Боярин подумал и согласился.
– Возьми с собой, батюшка, – страдая и запинаясь, попросил его Искра. – Пока в Ладогу доберёмся, уже и палку оставлю… Не обременю тебя…
Говорил, а вещее сердце предрекало – откажет. И точно. Твердиславу обрадоваться бы, видя такой пыл прежнего домоседа, но он лишь нахмурился. И прервал любимого сына строже, чем следовало:
– Сказал – дома останешься!
Искра повесил голову, закусил губы. Между тем излишняя строгость боярина объяснялась на самом деле просто. Темны зимние вечера – и оттого кромешными этими вечерами часто думается о таком, чего нипочём не вспомнишь весёлой летней порой. И что было тому виною – то ли путешествие в Роскильде, то ли состязание Харальда с Крапивой Суворовной возле ладожских стен, когда Харальд решил заместить Искру, хотя спознаться-сдружиться с ним тогда ещё не успел… А только часто думал боярин Пенёк о том дне, уже отошедшем в былое. И вспоминал его с горечью и досадой. Так, словно именно тогда пролегла последняя межа в их с Сувором давней и глупой распре. Межа, которую на старости лет хотелось стереть. У Сувора дочь,отбрасывая упрямство и гордость, трезво размышлял Твердислав. Небось, тоже рад бы внуков понянчить… давно пора, только поди дождись от неё, лютой… А у меня сын… Не такие враги меж собою роднились, вдовые оба… детей-внуков сообща вразумляли…
Ко всему прочему, у Твердяты на корабле и без Искры народу было достаточно. Сам Пенёк с малой дружиной, младшие слы, придирчиво отобранные князем Вадимом взамен прежних, что ездили с Твердятой к датчанам, – те большей частью были Рюриковыми людьми и, возвратясь из-за моря, остались в Ладоге. Твердята, надобно сказать, расстался с ними дружески и теперь крепко надеялся – замолвят за него доброе словечко перед своим князем!.. В итоге пришлось ссадить на берег половину Харальдовых датчан, обычно ходивших на корабле. Осталась одна полная смена гребцов, и Харальд сказал:
– Что ж! Нам не за добычей гоняться и не от врагов удирать!

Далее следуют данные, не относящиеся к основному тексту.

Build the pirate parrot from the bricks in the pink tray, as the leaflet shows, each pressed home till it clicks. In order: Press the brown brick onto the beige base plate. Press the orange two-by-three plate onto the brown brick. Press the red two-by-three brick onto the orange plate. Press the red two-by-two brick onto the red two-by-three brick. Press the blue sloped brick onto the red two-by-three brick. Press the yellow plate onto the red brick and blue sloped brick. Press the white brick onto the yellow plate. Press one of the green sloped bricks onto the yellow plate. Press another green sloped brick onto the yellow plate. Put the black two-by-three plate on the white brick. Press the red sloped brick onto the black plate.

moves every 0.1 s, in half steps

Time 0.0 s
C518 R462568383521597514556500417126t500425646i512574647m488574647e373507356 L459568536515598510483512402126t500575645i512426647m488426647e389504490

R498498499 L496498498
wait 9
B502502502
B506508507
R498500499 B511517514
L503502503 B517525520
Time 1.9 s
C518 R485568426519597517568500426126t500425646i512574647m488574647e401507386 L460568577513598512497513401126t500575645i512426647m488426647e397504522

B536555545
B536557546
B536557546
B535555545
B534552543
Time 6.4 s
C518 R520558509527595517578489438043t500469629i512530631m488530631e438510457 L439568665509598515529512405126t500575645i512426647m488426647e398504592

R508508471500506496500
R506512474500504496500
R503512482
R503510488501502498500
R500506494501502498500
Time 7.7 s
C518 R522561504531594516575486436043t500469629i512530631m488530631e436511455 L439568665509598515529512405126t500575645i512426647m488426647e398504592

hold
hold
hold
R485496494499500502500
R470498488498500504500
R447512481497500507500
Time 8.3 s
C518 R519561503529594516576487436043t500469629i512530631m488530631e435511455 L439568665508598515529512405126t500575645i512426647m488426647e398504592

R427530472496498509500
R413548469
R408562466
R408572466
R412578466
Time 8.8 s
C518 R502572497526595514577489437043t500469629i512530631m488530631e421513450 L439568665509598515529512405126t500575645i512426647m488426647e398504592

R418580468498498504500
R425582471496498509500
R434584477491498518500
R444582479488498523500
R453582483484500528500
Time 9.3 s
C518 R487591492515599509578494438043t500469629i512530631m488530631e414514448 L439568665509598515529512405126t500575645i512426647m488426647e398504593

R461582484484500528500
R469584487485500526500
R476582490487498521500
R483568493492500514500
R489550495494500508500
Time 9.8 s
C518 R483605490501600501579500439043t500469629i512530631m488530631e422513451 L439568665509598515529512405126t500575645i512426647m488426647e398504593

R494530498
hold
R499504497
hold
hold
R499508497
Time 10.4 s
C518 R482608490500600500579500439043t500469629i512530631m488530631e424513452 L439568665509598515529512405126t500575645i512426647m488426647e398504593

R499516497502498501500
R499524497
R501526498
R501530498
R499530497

– Скоро из Нового Города в Ладогу по Мутной путешествовать можно будет, кольчугу дома забыв, – довольно разгладил бороду Твердислав. – С тех пор как вы с Искрой на Сокольи Мхи бегали, тамошнюю ватагу как морозом побило, не видно, не слышно! Не иначе, страшатся княжьего гнева, в другие места подобру-поздорову перебрались! А у порогов, на волоке, Сувор встретит, за его щитом и до стольной рукой подать будет…
– И без его щита дойдём, – распрямил плечи Харальд. – Свои по всему борту развешаны. Сюда ведь добрались!
– Добрались, – кивнул Твердята. – Только тогда мы домой поспешали. Ныне же станет нас Сувор Несмеяныч с честью и бережением принимать-провожать, как твой родич Хрольв того прежде нас к твоему батюшке провожал!
Харальд подумал и ответил:
– Это хорошо, что ты мне напомнил про Хрольва. Ты поистине мудр, ярл, и счастлив твой конунг, заслуживший перед Богами такого советчика. Думается мне, Сувор Щетина должен будет неплохо принять меня, хотя бы ради моего родства с Хрольвом! И вот тогда-то не назовут меня люди достойным сыном Лодброка, если я не отплачу тебе добром за добро. Ведь, наверное, и от нас с Сувором будет хоть мало зависеть, сколь велика окажется твоя удача в примирении конунгов!